Für einen guten Start in den Tag

Demnächst frühstücken die Kinder aller katholischen Kitas gemeinsam.
Demnächst frühstücken die Kinder aller katholischen Kitas gemeinsam.
Foto: FUNKE Foto Services / Gerd Herma
Was wir bereits wissen
Die katholische Kirchengemeinde St. Nikolaus Wesel bringt ein Frühstücksprojekt in ihren zehn Kindertageseinrichtungen auf den Weg.

Wesel..  Es ist eine Szene, die die Mitarbeiter der zehn Kindertageseinrichtungen der katholischen Kirchengemeinde St. Nikolaus immer wieder erleben: „Gerade montags kommt es vor, dass Mädchen oder Jungen mit knurrendem Magen in die Einrichtung kommen und sich erst einmal richtig den Bauch vollschlagen“, sagt Dennis Epping von der Verbundleitung. „Zu Hause ist in manchen Familien einfach nicht genug Geld für ausreichendes Essen da. Nach dem Wochenende haben die Kleinen dann richtig Hunger.“ Etwa 15 bis 20 Prozent der Kinder in Wesel leben in Armut oder sind von Armut bedroht, weiß Epping. Und das hat oft eine schlechte Ernährung zur Folge. Um allen Kindern in ihren Einrichtungen einen leckeren, gesättigten und auch noch gesunden Start in den Tag zu ermöglichen, bringt die Gemeinde St. Nikolaus nun ein Projekt auf den Weg.

„Schmierst Du mir meine Stulle?“ ist die Initiative überschrieben, bei der die Gemeinde vor allem auf die Unterstützung von Unternehmen, Gruppen oder Privatpersonen zählt. „Wir möchten eben nicht die Eltern mit den Kosten belasten“, erklärt Pfarrer Stefan Sühling. Rund 600 Kinder besuchen die zehn katholischen Einrichtungen, die im gesamten rechtsrheinischen Stadtgebiet verteilt sind. Um ihnen allen täglich ein gesundes Frühstück zu bieten, seien voraussichtlich 5000 bis 6000 Euro monatlich nötig, rechnet Sühling.

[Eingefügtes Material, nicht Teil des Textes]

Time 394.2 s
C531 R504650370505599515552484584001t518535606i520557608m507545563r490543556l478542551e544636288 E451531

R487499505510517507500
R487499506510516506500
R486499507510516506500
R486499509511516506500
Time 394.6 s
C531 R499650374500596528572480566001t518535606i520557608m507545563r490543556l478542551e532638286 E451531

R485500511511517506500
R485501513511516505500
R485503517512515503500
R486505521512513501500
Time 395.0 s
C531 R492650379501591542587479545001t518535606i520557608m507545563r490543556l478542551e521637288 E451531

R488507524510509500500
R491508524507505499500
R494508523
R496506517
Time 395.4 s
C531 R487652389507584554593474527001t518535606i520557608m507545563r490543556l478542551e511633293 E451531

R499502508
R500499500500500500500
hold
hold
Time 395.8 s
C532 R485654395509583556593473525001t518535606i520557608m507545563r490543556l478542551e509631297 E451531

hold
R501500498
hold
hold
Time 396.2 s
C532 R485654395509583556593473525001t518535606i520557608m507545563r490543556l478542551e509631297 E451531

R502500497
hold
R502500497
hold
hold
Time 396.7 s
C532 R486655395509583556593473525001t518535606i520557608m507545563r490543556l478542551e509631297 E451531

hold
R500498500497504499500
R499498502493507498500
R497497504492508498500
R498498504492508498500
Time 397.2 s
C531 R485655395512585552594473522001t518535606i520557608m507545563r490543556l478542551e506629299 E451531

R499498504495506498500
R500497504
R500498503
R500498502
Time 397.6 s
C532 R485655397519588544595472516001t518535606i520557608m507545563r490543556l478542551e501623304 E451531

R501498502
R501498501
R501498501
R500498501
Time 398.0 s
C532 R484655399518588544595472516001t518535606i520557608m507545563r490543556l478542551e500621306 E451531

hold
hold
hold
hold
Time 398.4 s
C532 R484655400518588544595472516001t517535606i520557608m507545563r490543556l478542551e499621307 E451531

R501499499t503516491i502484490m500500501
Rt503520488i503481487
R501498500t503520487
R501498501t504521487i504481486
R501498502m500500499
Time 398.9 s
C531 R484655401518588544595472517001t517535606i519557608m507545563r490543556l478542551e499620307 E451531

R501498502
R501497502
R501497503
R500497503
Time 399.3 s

Wer dazu beitragen möchte, diese Summe regelmäßig zusammenzubekommen, kann beispielsweise eine Frühstückspatenschaft übernehmen und monatlich 15 Euro spenden. Auch einmalige Zuschüsse sind möglich, ebenso wie die Stiftung von Waren oder Produkten.

Tatkräftige Hilfe ist ebenfalls willkommen, denn natürlich müssen die Frühstücksutensilien nicht nur eingekauft und in die Einrichtungen gebracht, sondern dort auch zubereitet und anschließend wieder weggeräumt werden.

Früh ansetzen

Jede Menge Arbeit also, die sich aber lohnt, wie Dennis Epping überzeugt ist. „Eine aktuelle Bertelsmann-Studie macht deutlich, dass Kinder aus armen Familien oft schon bei der Schuleingangsuntersuchung Entwicklungsdefizite ausweisen“, weiß er. Es sei deshalb „absolut logisch“, möglichst früh anzusetzen, um diesen Mädchen und Jungen ein Leben mit gleichen Chancen zu bieten, ergänzt Angelika Tepaße, ebenfalls von der Verbundleitung.

Noch steckt das Frühstücksprojekt in den Kinderschuhen, die Gemeinde St. Nikolaus ist derzeit auf der Suche nach Sponsoren und Unterstützern. Für die Frühstückspatenschaften gebe es bereits erste Interessenten, freut sich Dennis Epping. Und auch Unternehmer, die regelmäßig spenden möchte, haben die Initiatoren bereits gefunden. Eine von ihnen ist Dolmetscherin Andrea Rölfs, deren Tochter derzeit gerade selbst die katholische Kita am Fusternberg besucht. Sie unterstützt das Projekt aber als Unternehmerin und nicht als Mutter, wie sie betont.